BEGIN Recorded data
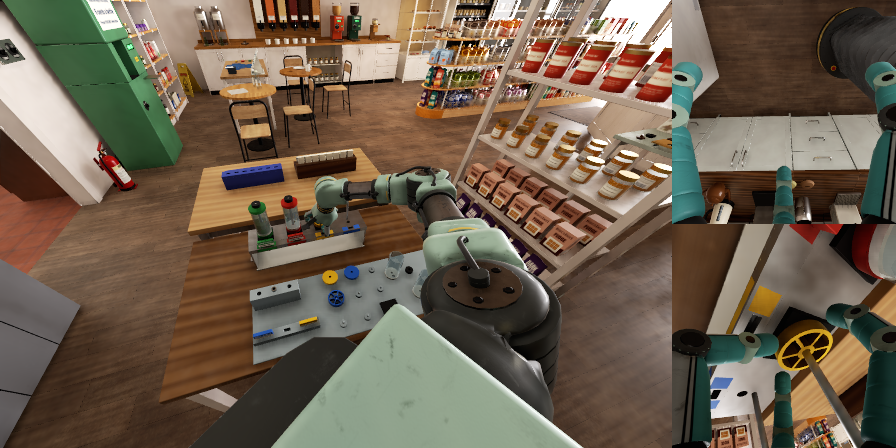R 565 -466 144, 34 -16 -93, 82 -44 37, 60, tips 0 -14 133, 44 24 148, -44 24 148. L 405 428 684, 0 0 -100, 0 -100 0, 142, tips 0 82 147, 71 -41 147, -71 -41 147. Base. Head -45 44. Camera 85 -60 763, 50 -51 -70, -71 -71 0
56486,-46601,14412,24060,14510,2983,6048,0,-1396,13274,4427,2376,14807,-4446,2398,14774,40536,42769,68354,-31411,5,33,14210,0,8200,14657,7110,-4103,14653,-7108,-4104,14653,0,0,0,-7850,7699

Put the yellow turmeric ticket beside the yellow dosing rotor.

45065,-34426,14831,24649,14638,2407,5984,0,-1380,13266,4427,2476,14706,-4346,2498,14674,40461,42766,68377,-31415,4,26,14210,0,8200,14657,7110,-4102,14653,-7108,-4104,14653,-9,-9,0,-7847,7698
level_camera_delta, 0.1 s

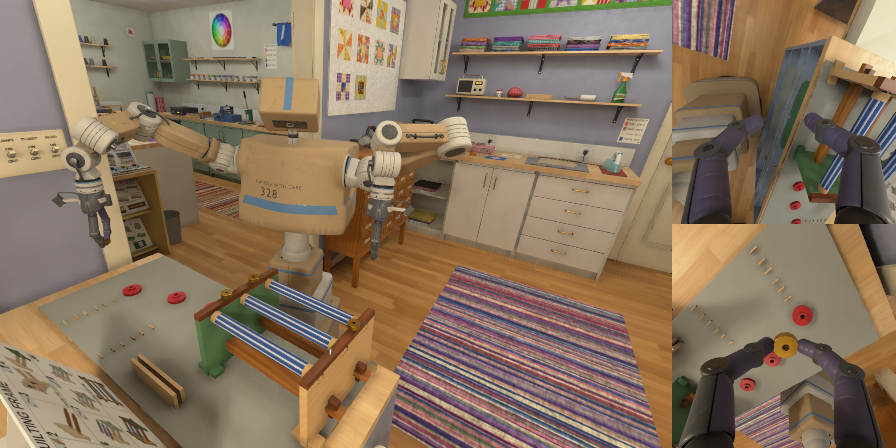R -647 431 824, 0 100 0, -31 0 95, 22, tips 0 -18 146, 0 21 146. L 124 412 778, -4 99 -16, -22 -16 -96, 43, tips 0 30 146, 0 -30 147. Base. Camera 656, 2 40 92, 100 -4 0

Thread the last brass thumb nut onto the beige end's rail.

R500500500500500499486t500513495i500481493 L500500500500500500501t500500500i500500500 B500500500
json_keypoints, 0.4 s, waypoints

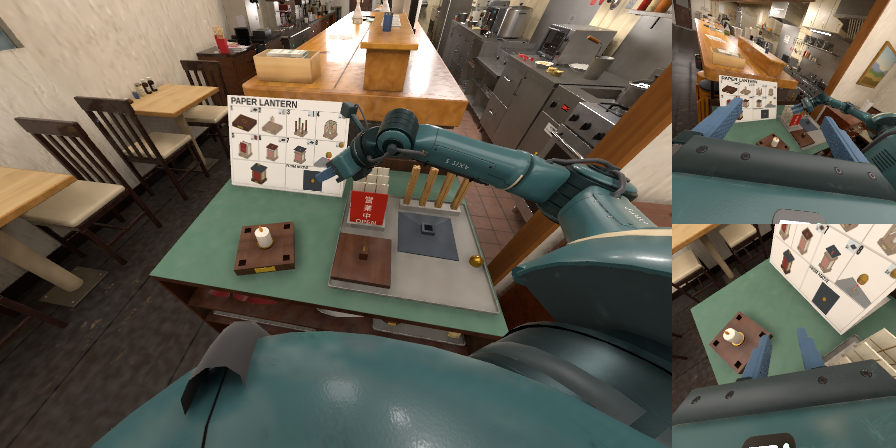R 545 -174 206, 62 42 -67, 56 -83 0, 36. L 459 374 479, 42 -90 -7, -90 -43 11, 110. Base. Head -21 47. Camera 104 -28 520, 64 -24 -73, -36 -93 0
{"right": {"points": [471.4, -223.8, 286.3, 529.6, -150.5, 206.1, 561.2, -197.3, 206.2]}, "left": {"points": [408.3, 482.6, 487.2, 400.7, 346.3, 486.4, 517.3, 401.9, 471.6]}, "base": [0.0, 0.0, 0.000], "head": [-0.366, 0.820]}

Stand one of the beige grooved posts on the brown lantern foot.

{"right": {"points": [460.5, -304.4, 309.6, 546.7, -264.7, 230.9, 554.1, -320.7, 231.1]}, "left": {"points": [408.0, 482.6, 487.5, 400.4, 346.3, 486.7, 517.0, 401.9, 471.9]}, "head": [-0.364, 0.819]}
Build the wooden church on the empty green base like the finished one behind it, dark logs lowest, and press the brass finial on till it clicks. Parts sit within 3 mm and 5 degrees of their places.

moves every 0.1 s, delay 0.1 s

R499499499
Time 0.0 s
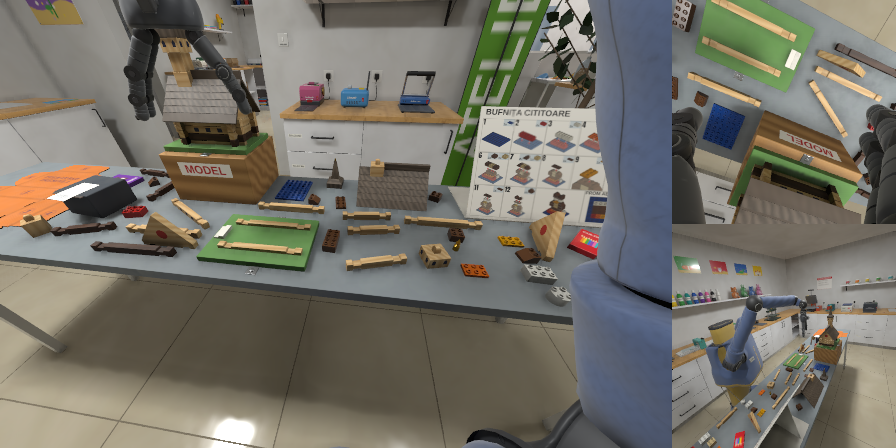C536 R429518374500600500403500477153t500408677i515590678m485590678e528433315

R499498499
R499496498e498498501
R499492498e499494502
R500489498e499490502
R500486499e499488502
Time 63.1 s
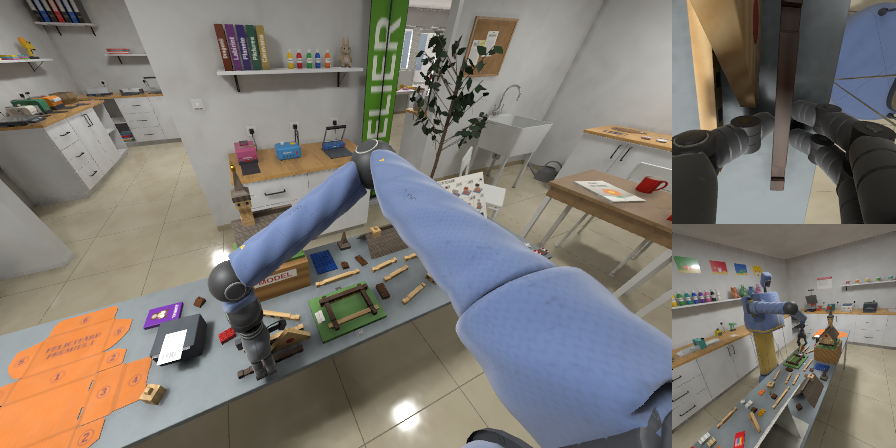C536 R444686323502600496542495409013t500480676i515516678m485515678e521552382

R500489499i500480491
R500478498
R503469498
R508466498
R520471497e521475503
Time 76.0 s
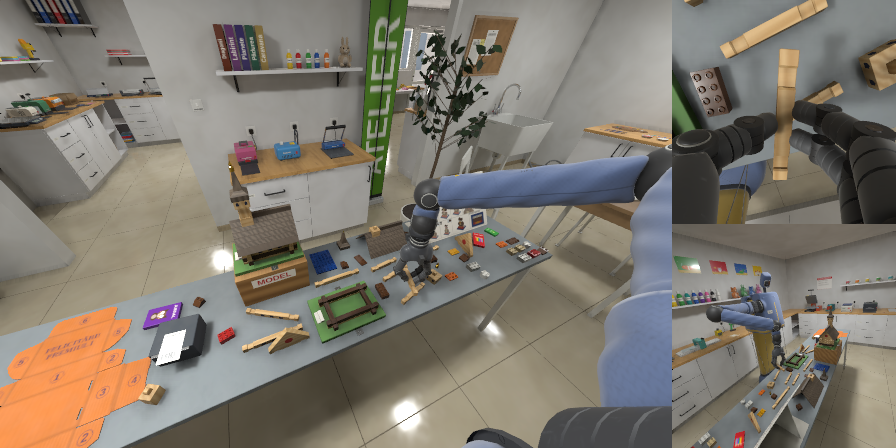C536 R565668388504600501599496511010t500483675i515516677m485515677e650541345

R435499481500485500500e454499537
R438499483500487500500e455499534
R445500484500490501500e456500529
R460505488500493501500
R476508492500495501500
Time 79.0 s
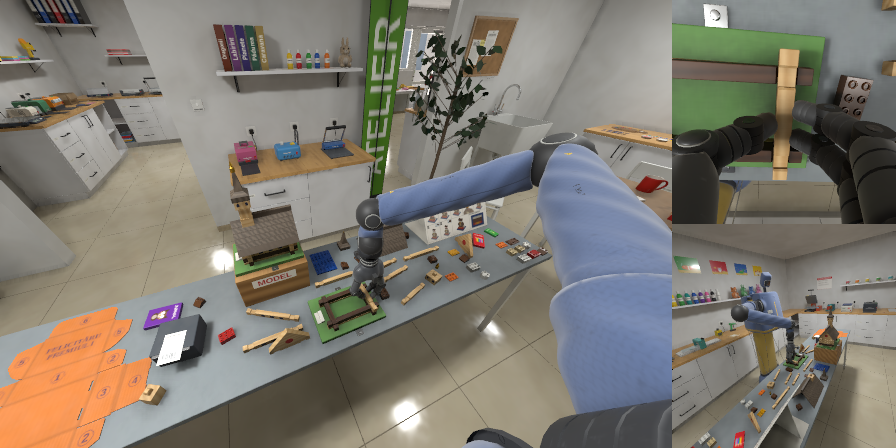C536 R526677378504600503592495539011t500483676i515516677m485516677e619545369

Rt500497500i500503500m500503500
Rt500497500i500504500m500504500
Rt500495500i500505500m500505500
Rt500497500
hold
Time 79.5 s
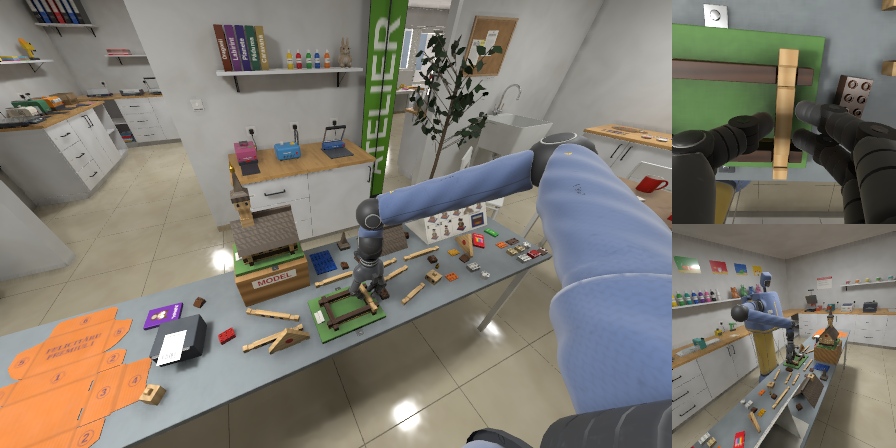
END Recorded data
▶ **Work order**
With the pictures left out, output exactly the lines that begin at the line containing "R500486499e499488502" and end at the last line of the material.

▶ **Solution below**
R500486499e499488502
Time 63.1 s
C536 R444686323502600496542495409013t500480676i515516678m485515678e521552382

R500489499i500480491
R500478498
R503469498
R508466498
R520471497e521475503
Time 76.0 s
C536 R565668388504600501599496511010t500483675i515516677m485515677e650541345

R435499481500485500500e454499537
R438499483500487500500e455499534
R445500484500490501500e456500529
R460505488500493501500
R476508492500495501500
Time 79.0 s
C536 R526677378504600503592495539011t500483676i515516677m485516677e619545369

Rt500497500i500503500m500503500
Rt500497500i500504500m500504500
Rt500495500i500505500m500505500
Rt500497500
hold
Time 79.5 s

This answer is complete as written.